ウィルフリッドが今までナターシャと過ごしていたことも事実だが、エリノアとの時間を優先するようになった。それもまた事実だった。
エリノアの言葉を聞いてウィルフリッドの瞳に希望の色が宿る。
「ですが、わたくしがお慕いする方と結ばれたいという気持ちに変わりはありません」
「っ! まさか、エリノアにはもう既にそういった殿方がいるのだろうか?」
ウィルフリッドの瞳が再び翳る。
「あ、……いえ。そういう訳ではありませんわ」
否定したエリノアにウィルフリッドがホッと息を吐く。
「ウィルフリッド王太子殿下がナターシャ様ではなく、わたくしを好いていると仰るのなら、わたくしが納得出来るまでお時間を頂けますか? 気持ちを整理させたいのです」
「……あぁ、勿論だ」
ウィルフリッドが頷く。
「それでも、わたくしがウィルフリッド王太子殿下の婚約者でいられないと感じた時は婚約破棄して頂けますか?」
「なっ! 何故だ!?」
「……わたくしの夢はお慕いする方と結ばれることだからです。貴族社会でそのような我儘が許されるとは思いません。ですからその時はやはり、未来の旦那様を探す旅に出たいと考えます」
それはエリノアが貴族という身分を捨てでも叶えたいことなのだと、ウィルフリッドはエリノアの真剣な眼差しを通して理解する。

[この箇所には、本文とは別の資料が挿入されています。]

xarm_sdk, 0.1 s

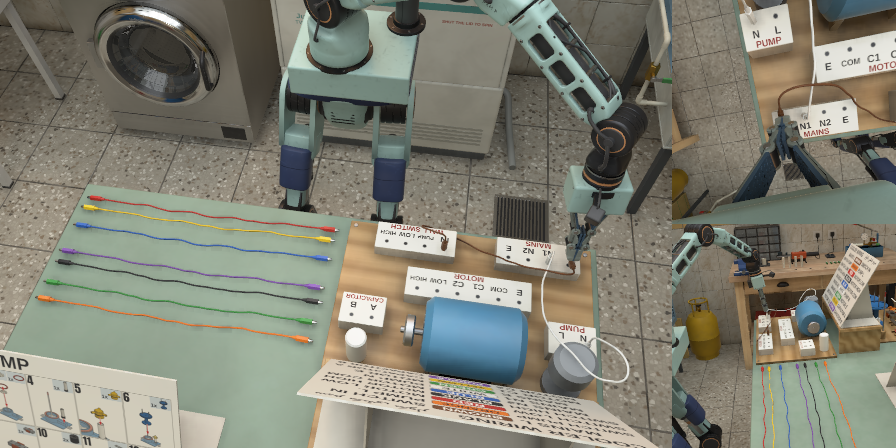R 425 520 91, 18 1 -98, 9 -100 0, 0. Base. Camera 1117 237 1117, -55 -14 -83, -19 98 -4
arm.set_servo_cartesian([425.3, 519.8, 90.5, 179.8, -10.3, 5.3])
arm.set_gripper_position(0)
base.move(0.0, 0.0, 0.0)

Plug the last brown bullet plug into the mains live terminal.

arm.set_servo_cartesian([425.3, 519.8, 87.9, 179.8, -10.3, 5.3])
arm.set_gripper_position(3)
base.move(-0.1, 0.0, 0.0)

少しの間を置いて、ウィルフリッドが「……分かった」と頷いた。
「本当ですか?」
まさか、こんなにあっさり了承してもらえると考えていなかったエリノアは驚きで目を見開く。
「あぁ。私が君の心を落とせば何も問題もない。そういうことだろう?」
「えっ? お、おおお、落とす!?」
予想外の言葉に顔を赤らめながら更に驚くエリノアの手をウィルフリッドが掬い上げる。
「エリノア、これからも改めてよろしく頼むよ」
そう言うと、ウィルフリッドはエリノアの手の甲に優しく口付けた。